近年、いろんなところで、「トップのリーダーシップ」がさけばれていますが、問題の組織の業界でも、トップのリーダーシップがさかんにもてはやされています。その組織は一応、法人なのですが、ほとんどの資金を政府にたよって運営されており、数年毎に管轄の役所に目標を達成したかどうか報告書を出して、基本的に組織全体の評価はその報告書の中身できまるような、まあ、とってもお役所的な状況なのです。しかも、有識者による外部評価っていうのがあって、ようするに、素人さんを含む人々にあーだこーだいわれて、それも組織全体の評価につながるわけです。

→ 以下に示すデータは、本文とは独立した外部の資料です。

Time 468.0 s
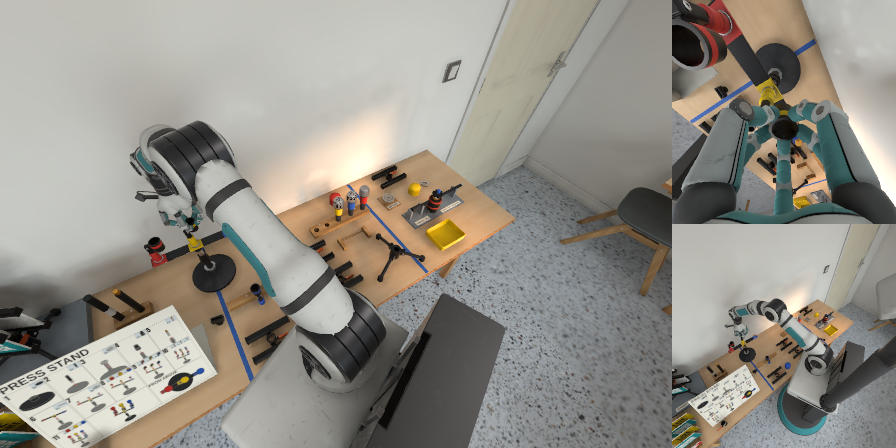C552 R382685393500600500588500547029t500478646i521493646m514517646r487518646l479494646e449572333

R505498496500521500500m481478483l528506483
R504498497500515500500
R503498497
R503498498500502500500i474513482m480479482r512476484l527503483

そういうわけで、組織の評価は、素人さんでもわかり、なおかつ、上のお役所にもおぼえめでたい目標を設定して、報告書に目標を達成しましたと書くことによってあがります。そのうえ、それが「トップのリーダーシップ」でやったことになれば、そのトップはうえの役所とか、外部の委員の方々から、とってもほめられるわけです。

でも、同業の他の組織を見ても露骨にそんなことやってるとこはありません。素人さんにもよくわかり、上のお役所からもおぼえめでたい目標なるものは、多くの場合、現場の声を無視して、実行すれば、通常の業務を支障をきたすものが多いのです。たとえ、そういう目標を設定したとしても、それが報告書の字面だけでなく、うまくワークするためには、現場の状況を反映したものにする必要があります。だからそうそうへんちくりんな目標はたてられないのです。

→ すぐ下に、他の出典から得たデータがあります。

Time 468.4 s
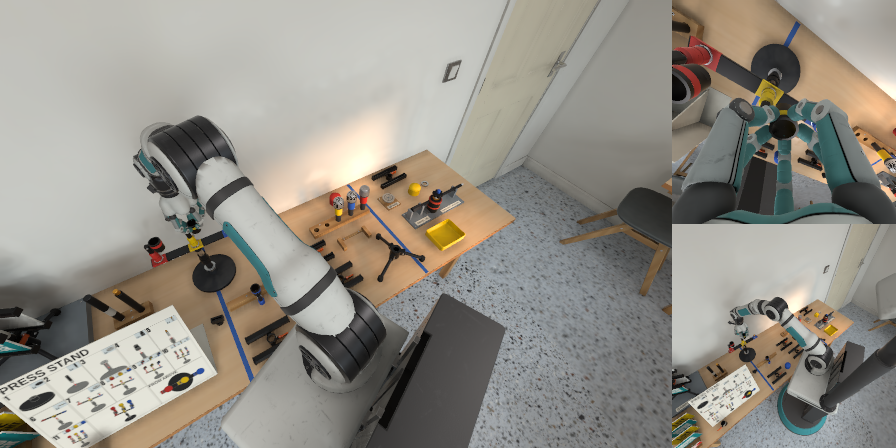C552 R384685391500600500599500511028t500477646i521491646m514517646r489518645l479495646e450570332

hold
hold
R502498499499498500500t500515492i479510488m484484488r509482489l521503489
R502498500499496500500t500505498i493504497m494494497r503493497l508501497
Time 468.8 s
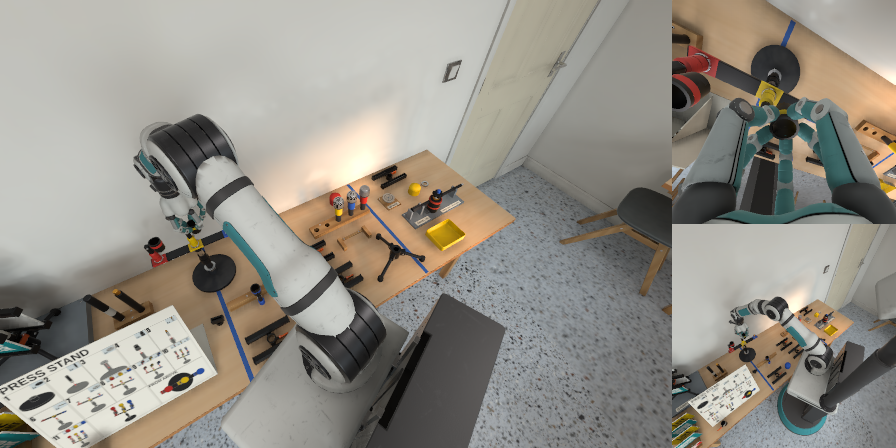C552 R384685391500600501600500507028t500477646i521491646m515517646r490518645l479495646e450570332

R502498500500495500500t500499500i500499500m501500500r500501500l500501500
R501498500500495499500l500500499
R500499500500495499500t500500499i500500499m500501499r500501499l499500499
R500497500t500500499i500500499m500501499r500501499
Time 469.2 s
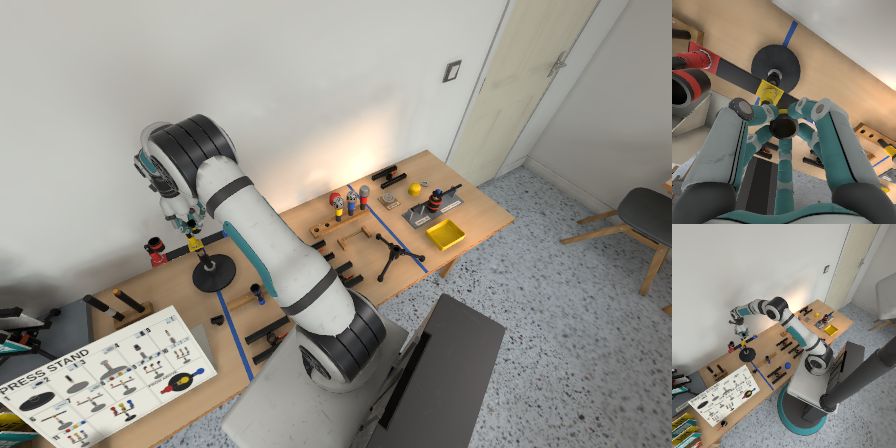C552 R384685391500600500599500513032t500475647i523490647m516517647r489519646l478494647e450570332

ところが、この組織のトップは外部や役所にはおぼえめでたいけれども、内部の人間のかなりの部分が反対するであろう、プロジェクトを複数起ち上げ、これがこの組織の目標だとぶちあげました。あんのじょう、幹部の約半数は止めにはいりました。そうすると、そのトップは止めに入った幹部を干して、自分にはむかわない幹部に仕事を丸投げするようになりました。トップはまったく計画立案能力がないのです。

仕事を丸投げされた幹部は、おのおののプロジェクトと関係する部門でこれまで頑張ってきた人々に協力をあおぎました。しかし、プロジェクトの当事者ほど、そもそもプロジェクトが実現不可能であり、しかも、無理矢理実行した場合には自分のキャリア自体がだいなしなることがすぐにわかったので、事情がわかっている人はほとんど皆、プロジェクトへの協力をことわりました。ここで、事情を知っている人はトップを止めれない体制が半分できあがってしまいました。

それでも、プロジェクトの計画立案には人手が必要なので、丸投げされた幹部は無理矢理ワーキンググループなるものをつくりましたが、そのメンバーはプロジェクトに関することに無知な御人好しばかりになりました。それでも、いくつかのワーキンググループではトップの方針は実現不可能であるという結論がだされました。ところが、その答申もトップによってにぎりつぶされました。

そのかわりにトップからおりてくるプロジェクト案なるものは、多分お役所や外部の人々から見ても「だれも止めなかったのか?」と頭をかかえるのが必至なものとなりました。